Traitements du cancer du rectum

La prise en charge est décidée lors d’une réunion de concertation pluridisciplinaire (RCP) associant chirurgiens, oncologues, radiothérapeutes, gastro-entérologues et pathologistes. Le traitement diffère de celui du cancer du côlon en raison de la localisation pelvienne, plus complexe chirurgicalement.

Chirurgie

Pilier du traitement curatif, elle vise à retirer la tumeur avec des marges saines.

  • Exérèse totale du mésorectum (TME) : technique de référence réduisant le risque de récidive locale
  • Résection antérieure : pour les tumeurs du rectum supérieur et moyen, avec conservation du sphincter anal
  • Amputation abdomino-périnéale : pour les tumeurs très basses, avec colostomie définitive
  • Exérèse locale transanale : réservée aux petites tumeurs T1 à faible risque
  • Chirurgie mini-invasive : cœlioscopie ou robotique, réduisant la douleur et la durée d’hospitalisation

Radiothérapie

Souvent administrée avant la chirurgie (radiochimiothérapie néoadjuvante) pour les tumeurs localement avancées, afin de réduire leur volume et le risque de récidive locale. Elle peut être courte (5 séances) ou longue (25 à 28 séances) selon le stade.

Chimiothérapie

Associée à la radiothérapie ou administrée en complément, elle utilise des protocoles à base de 5-FU (fluorouracile), capécitabine, oxaliplatine ou irinotécan.

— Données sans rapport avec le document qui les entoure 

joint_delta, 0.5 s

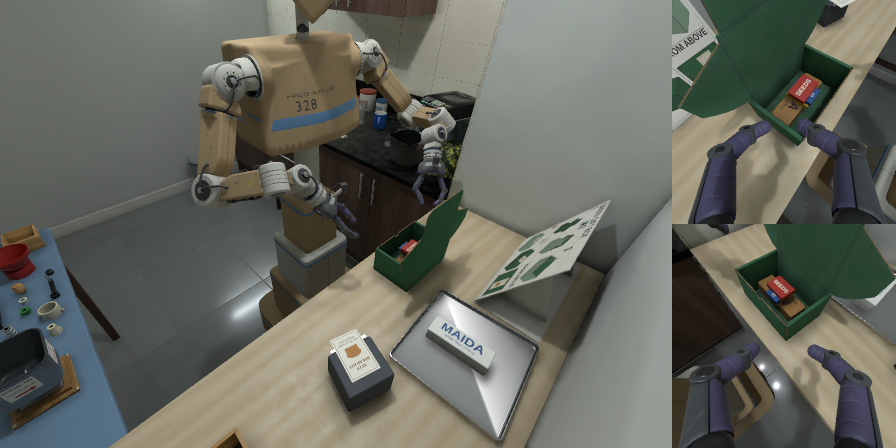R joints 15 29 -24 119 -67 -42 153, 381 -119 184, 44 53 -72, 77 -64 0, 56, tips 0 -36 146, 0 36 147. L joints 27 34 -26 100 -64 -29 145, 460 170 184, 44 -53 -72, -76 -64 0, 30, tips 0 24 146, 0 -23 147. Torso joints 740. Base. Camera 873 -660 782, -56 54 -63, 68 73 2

En situation métastatique, elle peut être associée à des thérapies ciblées (bévacizumab, cétuximab, panitumumab) selon le statut moléculaire de la tumeur.

Immunothérapie

Une avancée majeure récente : les patients présentant une instabilité microsatellitaire (dMMR/MSI-H), soit environ 5 % des cancers du rectum, peuvent bénéficier d’immunothérapie par inhibiteurs de checkpoint (pembrolizumab, dostarlimab), avec parfois des réponses complètes sans chirurgie.

Soins de support

Ils accompagnent le patient tout au long du parcours : gestion de la douleur, soutien nutritionnel, kinésithérapie, accompagnement psychologique, prise en charge des stomies.

Suivi après traitement

Un suivi régulier est indispensable pendant au moins 5 ans pour détecter une éventuelle récidive ou un second cancer.

  • Consultation tous les 3 mois les 2 premières années, puis tous les 6 mois
  • Dosage de l’ACE à chaque consultation
  • Scanner thoraco-abdominal annuel
  • Coloscopie à 1 an, puis à 3 et 5 ans
  • IRM pelvienne pour les cancers du rectum opérés
Cancer du rectum : symptômes, diagnostic et traitements actuels : prise en charge
Cancer du rectum : symptômes, diagnostic et traitements actuels : prise en charge

Dépistage et prévention

Le cancer du rectum est l’un des cancers les plus accessibles au dépistage. En France, le dépistage organisé est proposé tous les 2 ans aux hommes et femmes de 50 à 74 ans, par recherche de sang occulte dans les selles (test FIT), suivi d’une coloscopie en cas de positivité.

Mesures préventives

  • Alimentation riche en fibres, fruits et légumes
  • Limitation des viandes rouges et charcuteries
  • Activité physique régulière (30 minutes par jour)
  • Maintien d’un poids de santé
  • Arrêt du tabac et modération de l’alcool
  • Surveillance renforcée en cas d’antécédents familiaux

En résumé

  • Le cancer du rectum est une tumeur fréquente mais de mieux en mieux prise en charge, avec un taux de guérison de 70 % tous stades confondus lorsqu’il est détecté tôt.
  • Les symptômes les plus évocateurs sont les rectorragies, troubles du transit persistants et douleurs rectales.
  • Le diagnostic repose sur la coloscopie avec biopsie, complétée par une IRM pelvienne et un scanner pour le bilan d’extension.
  • Le traitement combine chirurgie, radiothérapie, chimiothérapie et, dans certains cas, immunothérapie.
  • Le dépistage entre 50 et 74 ans et l’adoption d’un mode de vie sain sont les meilleures armes pour réduire l’incidence et la mortalité de cette maladie.
  • En cas de symptômes persistants ou d’antécédents familiaux, n’hésitez pas à consulter votre médecin : un diagnostic précoce sauve des vies.